An explosion of egalitarian ideas now began to take place in the little cramped lodgings at York. In the idea of his little community, Shelley had discovered a philosophic plan of action, and he was rapidly organizing new egalitarian principles to back it up with. These theories began to make him see even his own day-to-day existence in a transformed light, and he raged against the waste of time and effort expended on trivial domestic labour which had no meaning. He looked at the rooms around him like a revolutionary designer who is appalled by the lack of purity of function. ‘Every useless ornament, the pillars, the iron railings, the juttings of the wainscot, & as Southey says the cleaning of grates are all exertions of bodily labour, which tho’ trivial separately considered when united destroy a vast proportion of this valuable leisure — how many things could we do without, how unnecessary are mahogany tables, silver vases, myriads of viands & liquors, expensive printing that worst of all. Look even around some little habitation, the dirtiest cottage which has myriads of instances where ornament is sacrificed to cleanliness, or leisure.’4 Here once more, his natural puritanism was reasserting itself, and came to dominate the organization of his own menage. He loved a certain kind of scrubbed simplicity, as a Nonconformist loves a bare, blanched altar.
Yet Shelley could be extravagant in his own way: he always spent heavily on books, on the most rapid available forms of transport, and occasionally on individual articles of clothing; he gave away money with reckless generosity, but he often promised far more than he could perform, and retained until the end of his life the old contemptuous aristocratic habit of running up local bills from small shopkeepers, merchants, agents and printers without scrupling to pay them if he could get away with it. ‘Vile as aristocracy is,’ he was inclined to say, ‘commerce, purse-proud ignorance & illiterateness is more contemptible.’5 This was all very well, but it pointed to a severe weakness in his temperament, not to mention his egalitarianism, and partly explains why in later years many of the middle-class radicals and writers, men as diverse as Hazlitt, Francis Place and John Keats, instinctively disliked and distrusted him. Someone, after all, has to clean the grates, and if Shelley was really after a new form of natural and functional existence, it would have to be himself. This was a fact of life he had yet to face.

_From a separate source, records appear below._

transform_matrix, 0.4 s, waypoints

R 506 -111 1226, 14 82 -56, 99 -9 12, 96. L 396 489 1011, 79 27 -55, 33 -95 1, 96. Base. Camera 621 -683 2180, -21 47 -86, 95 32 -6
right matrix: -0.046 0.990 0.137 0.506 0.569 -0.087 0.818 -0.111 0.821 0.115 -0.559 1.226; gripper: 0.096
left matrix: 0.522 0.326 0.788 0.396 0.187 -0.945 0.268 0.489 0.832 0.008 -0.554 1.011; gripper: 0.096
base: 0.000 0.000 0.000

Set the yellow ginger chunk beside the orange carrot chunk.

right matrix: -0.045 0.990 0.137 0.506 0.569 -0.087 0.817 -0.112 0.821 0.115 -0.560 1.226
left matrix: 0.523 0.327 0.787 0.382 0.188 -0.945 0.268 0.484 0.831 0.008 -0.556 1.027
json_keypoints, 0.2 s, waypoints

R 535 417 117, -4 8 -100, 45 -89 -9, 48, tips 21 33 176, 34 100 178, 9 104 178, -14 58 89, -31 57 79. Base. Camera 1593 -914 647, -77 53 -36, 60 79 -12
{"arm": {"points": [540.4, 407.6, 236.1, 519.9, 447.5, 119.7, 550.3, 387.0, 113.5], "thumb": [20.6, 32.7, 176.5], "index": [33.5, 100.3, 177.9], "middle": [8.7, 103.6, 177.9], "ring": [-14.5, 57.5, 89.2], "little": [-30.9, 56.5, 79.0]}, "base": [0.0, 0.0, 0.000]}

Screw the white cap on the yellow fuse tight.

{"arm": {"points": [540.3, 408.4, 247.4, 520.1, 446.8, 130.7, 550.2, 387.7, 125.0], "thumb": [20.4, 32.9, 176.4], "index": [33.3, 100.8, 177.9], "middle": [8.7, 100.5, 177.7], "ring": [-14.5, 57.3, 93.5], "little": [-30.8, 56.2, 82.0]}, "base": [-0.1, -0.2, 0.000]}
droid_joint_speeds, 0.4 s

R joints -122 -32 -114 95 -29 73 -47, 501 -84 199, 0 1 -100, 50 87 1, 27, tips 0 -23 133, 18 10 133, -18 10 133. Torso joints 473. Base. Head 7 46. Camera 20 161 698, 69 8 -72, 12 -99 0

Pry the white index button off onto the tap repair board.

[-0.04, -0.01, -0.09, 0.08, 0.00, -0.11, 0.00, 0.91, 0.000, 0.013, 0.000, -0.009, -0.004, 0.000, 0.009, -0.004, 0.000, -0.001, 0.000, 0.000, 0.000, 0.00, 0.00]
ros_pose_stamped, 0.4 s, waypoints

But for the moment he was preparing to do battle, rather than to settle into poverty-stricken domesticity. He decided to go to Field Place in person, as he had threatened, and attempt to get his allowance reinstated by ‘that mistaken man’. He went no longer as an eldest son claiming his right, but as an enemy of the vile aristocracy who was fighting for political justice on behalf of his little community of elect spirits, to pursue the ‘hateful task of combating prejudice and mistake’.6 Shelley left York on Thursday, 17 October, and, by travelling non-stop, reached his uncle’s house at Cuckfield on the night of Friday, 18 October. In his absence, Hogg was to care for Harriet. News of this arrangement reached Hogg’s family, and Mrs Hogg wrote instantly to Harriet warning her of the imprudence of remaining alone with her son. Besides, explained Mrs Hogg, Tom could not possibly support her; would she not prefer to go and stay with friends of Mrs Hogg’s acquaintance? Harriet replied with one of her short, admirably simple letters, and, to Mrs Hogg’s evident surprise, ‘much in the style of a gentlewoman’. She politely declined Mrs Hogg’s services; but she thanked her for her kindness in a situation which Mrs Hogg clearly did not understand. Mrs Hogg thought she understood the situation only too well. Her husband wrote gloomily to Timothy Shelley: the worst of it was that their two sons had resolved ‘never to part’.7 None the less this warning may have encouraged Harriet to make the fateful move of summoning Eliza, who arrived in York post-haste, and before Shelley’s own return.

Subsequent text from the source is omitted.